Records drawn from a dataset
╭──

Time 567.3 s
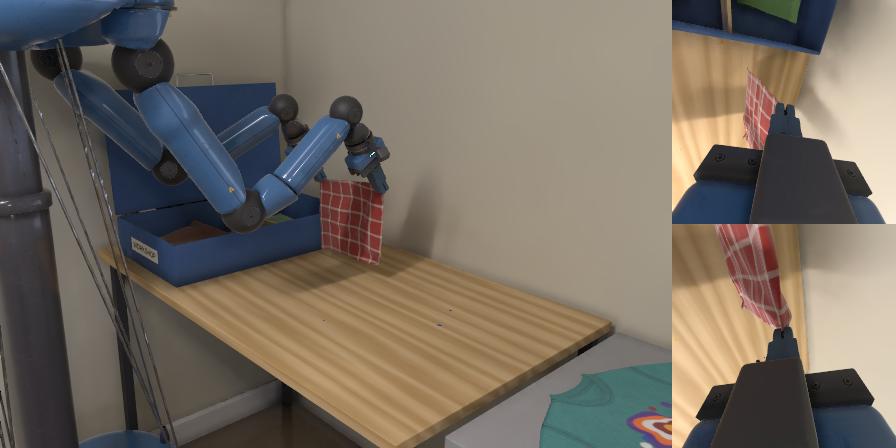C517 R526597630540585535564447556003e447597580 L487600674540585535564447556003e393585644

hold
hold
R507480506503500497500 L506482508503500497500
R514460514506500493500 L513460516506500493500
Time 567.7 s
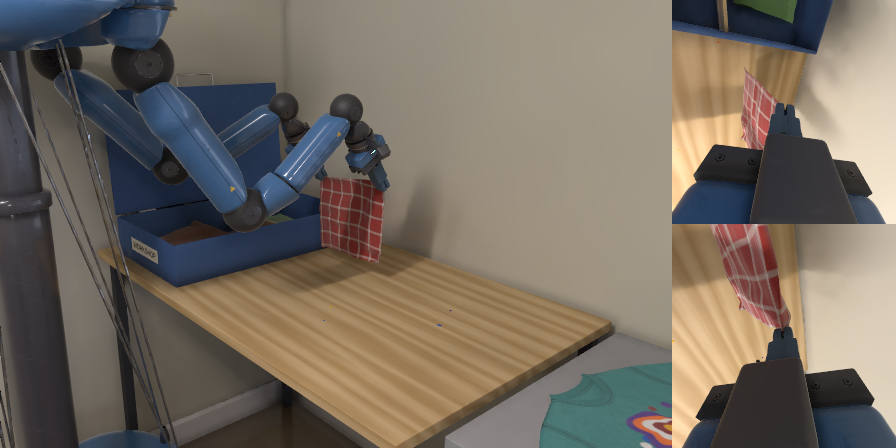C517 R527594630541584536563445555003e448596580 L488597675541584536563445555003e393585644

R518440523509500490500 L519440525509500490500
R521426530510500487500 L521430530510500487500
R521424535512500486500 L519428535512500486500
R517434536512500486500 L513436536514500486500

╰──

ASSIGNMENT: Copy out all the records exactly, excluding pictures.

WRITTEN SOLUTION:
Time 567.3 s
C517 R526597630540585535564447556003e447597580 L487600674540585535564447556003e393585644

hold
hold
R507480506503500497500 L506482508503500497500
R514460514506500493500 L513460516506500493500
Time 567.7 s
C517 R527594630541584536563445555003e448596580 L488597675541584536563445555003e393585644

R518440523509500490500 L519440525509500490500
R521426530510500487500 L521430530510500487500
R521424535512500486500 L519428535512500486500
R517434536512500486500 L513436536514500486500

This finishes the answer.